Crise no STF após embate entre ministros gera tensão

A rotina interna do STF após embate entre ministros atingiu um dos momentos de maior atrito dos últimos tempos. As investigações ligadas ao Banco Master provocaram divergências diretas na Corte.

O foco central envolve apurações sobre as conexões do banqueiro Daniel Vorcaro. O cenário dividiu opiniões e colocou o plenário sob forte expectativa.

A postura de Alexandre de Moraes diante das apurações

Alexandre de Moraes sinalizou que não pretende ceder à pressão das recentes divulgações. Ele demonstra convicção de que terá o apoio da maioria do tribunal.

O magistrado não é investigado formalmente. Além disso, as determinações recentes sobre o caso não apontam crime nem pedem inquérito contra ele.

O papel de André Mendonça no processo

André Mendonça organizou o material enviado pela Polícia Federal para os próximos passos. Ele encaminhou os documentos para análise e defendeu o envio da questão ao plenário.

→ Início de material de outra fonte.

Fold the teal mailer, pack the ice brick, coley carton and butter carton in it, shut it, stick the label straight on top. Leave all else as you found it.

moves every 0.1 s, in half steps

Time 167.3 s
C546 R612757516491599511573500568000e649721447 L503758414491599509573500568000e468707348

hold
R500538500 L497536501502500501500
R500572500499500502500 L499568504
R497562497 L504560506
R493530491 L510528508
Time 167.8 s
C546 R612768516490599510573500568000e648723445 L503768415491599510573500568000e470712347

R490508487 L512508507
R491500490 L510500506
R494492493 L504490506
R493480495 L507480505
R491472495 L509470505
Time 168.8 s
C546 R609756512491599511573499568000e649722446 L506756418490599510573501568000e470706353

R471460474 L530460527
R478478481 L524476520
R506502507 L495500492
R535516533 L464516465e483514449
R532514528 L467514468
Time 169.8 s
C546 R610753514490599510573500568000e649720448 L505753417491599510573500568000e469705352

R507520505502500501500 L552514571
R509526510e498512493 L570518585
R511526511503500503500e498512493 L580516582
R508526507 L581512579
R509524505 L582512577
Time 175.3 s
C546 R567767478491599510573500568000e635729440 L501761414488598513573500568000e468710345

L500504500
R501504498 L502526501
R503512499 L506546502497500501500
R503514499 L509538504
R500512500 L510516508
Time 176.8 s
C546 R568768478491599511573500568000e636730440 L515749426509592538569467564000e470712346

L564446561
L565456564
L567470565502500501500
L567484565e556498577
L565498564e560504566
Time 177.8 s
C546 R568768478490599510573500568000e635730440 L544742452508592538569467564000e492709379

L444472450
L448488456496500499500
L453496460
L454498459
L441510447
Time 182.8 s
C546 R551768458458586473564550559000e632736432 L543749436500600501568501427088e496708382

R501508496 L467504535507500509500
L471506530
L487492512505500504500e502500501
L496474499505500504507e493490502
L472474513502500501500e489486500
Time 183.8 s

A Polícia Federal apura se o banqueiro buscou apoio para conter medidas judiciais. Agora, os desdobramentos dependem do parecer da Procuradoria-Geral da República e do voto dos ministros.

Divisão de votos e expectativas no plenário

Ministros com posições consolidadas

Magistrados como Gilmar Mendes, Flávio Dino e Cristiano Zanin demonstram alinhamento com Moraes. Do outro lado, André Mendonça pode receber o voto de Luiz Fux.

Há também dúvidas sobre como Dias Toffoli vai atuar. Existe a chance de ele se declarar impedido, mas, caso vote, tende a acompanhar a ala favorável a Moraes.

Votos decisivos e de difícil previsão

A ministra Cármen Lúcia é vista como uma das incógnitas do julgamento. Ela preza pelo purismo formal e pela moralidade, sendo bastante sensível ao impacto do caso na imagem da Corte.

Outro ponto de atenção é o posicionamento do ministro Nunes Marques. Ele costuma defender limites mais rígidos para relatores, o que pode levá-lo a votar de forma contrária a Moraes.